Ознакомительная версия. Доступно 8 страниц из 38
Его длинные ноги вдруг задергались, а ступнями он попытался вытолкнуть из-под себя стул. Тут я помог ему, как и обещал: разбежался, как центральный нападающий «Ноттс Фореста», и стул отлетел к дивану и перевернулся, потащив за собой на пол лежавший там шарф. Мужчина немного покачался, раскинув руки, словно чучело на огороде, отпугивающее птиц. Он издал глухой горловой звук, как будто проглотил порцию соли и пытался удержать ее в желудке.
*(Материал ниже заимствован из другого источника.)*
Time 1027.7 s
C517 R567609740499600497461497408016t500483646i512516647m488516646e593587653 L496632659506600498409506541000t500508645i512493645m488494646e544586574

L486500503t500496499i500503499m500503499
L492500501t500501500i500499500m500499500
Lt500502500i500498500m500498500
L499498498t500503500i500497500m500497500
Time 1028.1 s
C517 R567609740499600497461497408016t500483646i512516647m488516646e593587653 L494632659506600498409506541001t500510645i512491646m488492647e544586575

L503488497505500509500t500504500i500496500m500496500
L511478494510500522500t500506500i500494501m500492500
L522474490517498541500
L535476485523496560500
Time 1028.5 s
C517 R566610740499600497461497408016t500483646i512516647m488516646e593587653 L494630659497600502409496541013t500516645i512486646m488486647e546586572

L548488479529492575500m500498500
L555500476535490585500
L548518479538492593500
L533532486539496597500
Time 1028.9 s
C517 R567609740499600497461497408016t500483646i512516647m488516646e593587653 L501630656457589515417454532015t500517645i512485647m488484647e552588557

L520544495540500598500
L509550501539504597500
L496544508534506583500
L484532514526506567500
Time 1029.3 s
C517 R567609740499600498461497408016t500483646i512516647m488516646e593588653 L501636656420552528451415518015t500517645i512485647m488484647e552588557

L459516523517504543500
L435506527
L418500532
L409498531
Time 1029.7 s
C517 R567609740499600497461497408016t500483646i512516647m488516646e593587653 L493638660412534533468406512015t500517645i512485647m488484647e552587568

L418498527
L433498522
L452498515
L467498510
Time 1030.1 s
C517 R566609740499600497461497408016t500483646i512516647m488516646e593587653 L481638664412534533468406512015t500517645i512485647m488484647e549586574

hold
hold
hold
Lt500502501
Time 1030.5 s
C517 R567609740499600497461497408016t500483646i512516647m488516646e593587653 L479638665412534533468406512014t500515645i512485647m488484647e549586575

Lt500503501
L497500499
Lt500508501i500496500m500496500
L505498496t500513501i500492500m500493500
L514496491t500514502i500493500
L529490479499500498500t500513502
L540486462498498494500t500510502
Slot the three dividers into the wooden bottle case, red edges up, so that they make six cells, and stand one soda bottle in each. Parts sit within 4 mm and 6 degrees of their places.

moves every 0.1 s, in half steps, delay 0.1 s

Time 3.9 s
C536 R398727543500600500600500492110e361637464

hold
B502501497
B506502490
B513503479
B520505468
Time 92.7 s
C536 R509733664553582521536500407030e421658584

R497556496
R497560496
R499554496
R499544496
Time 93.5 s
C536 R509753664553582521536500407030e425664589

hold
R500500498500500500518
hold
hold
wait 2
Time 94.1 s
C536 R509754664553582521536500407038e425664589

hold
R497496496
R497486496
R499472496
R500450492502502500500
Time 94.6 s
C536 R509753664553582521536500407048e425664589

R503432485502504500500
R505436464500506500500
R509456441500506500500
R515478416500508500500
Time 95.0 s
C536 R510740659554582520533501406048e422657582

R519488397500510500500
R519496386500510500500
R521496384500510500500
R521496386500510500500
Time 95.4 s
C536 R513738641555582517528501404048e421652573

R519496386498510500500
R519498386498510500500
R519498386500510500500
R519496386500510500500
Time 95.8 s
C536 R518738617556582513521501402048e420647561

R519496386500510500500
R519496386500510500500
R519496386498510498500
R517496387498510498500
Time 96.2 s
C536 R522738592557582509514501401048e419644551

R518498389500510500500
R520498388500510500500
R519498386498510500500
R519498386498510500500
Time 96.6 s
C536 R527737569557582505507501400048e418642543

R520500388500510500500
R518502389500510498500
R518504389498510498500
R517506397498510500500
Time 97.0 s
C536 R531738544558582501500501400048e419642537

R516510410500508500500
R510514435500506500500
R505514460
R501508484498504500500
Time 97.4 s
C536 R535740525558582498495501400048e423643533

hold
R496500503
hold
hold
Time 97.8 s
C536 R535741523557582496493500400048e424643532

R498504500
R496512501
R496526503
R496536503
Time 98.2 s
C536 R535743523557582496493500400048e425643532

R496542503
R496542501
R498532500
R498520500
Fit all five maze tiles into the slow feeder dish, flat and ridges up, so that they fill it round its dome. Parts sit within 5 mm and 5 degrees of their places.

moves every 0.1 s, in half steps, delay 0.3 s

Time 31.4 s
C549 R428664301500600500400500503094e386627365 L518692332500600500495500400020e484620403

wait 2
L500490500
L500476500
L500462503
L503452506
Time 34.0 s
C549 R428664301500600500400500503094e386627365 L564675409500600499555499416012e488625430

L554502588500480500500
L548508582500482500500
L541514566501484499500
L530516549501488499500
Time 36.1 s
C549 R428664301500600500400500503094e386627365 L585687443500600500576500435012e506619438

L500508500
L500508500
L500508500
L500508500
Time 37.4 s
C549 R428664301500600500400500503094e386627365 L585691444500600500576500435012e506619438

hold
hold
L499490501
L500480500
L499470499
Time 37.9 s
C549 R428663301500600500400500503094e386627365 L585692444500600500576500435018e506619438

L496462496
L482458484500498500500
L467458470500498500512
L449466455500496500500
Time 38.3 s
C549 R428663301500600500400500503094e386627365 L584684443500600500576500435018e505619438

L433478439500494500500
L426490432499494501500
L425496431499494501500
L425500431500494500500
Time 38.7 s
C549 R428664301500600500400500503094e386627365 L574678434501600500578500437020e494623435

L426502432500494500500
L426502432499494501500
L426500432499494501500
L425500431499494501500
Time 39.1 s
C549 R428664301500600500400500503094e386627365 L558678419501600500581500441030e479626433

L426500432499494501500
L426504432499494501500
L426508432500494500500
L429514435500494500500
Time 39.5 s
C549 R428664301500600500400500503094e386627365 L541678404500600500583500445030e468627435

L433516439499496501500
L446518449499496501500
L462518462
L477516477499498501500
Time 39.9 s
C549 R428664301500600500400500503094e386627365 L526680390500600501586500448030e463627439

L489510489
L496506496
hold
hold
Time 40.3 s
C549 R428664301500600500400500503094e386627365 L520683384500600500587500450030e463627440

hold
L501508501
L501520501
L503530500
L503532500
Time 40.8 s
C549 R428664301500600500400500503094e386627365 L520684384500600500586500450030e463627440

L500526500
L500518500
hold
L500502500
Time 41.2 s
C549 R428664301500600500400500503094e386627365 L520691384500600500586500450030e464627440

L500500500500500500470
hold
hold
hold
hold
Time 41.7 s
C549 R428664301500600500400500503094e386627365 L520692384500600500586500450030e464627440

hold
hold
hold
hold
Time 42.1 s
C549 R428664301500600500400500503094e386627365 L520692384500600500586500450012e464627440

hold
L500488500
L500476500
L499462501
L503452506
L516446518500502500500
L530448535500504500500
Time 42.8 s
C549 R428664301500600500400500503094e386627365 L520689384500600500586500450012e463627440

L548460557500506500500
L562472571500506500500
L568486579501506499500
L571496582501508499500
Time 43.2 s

Потом раздался другой звук. Я посмотрел вверх и увидел, как по потолку ползет трещина, прямо как в кино, когда показывают землетрясение, а лампочка стала крутиться, словно космический корабль. У меня начала кружиться голова, когда, слава богу, он рухнул вниз с таким жутким грохотом, что я подумал, что он переломал себе все кости. Он немного подрыгался, как собака, у которой прихватило брюхо, а потом затих.
Я не стал смотреть, что будет дальше. «Говорил же я ему, что веревка не выдержит», – повторял я сам себе, когда выходил из дома, раздосадованный тем, что у него ничего не получилось, глубоко засунув руки в карманы и чуть не плача от того, что он так сильно облажался. От досады я так саданул дверью, что она чуть не слетела с петель.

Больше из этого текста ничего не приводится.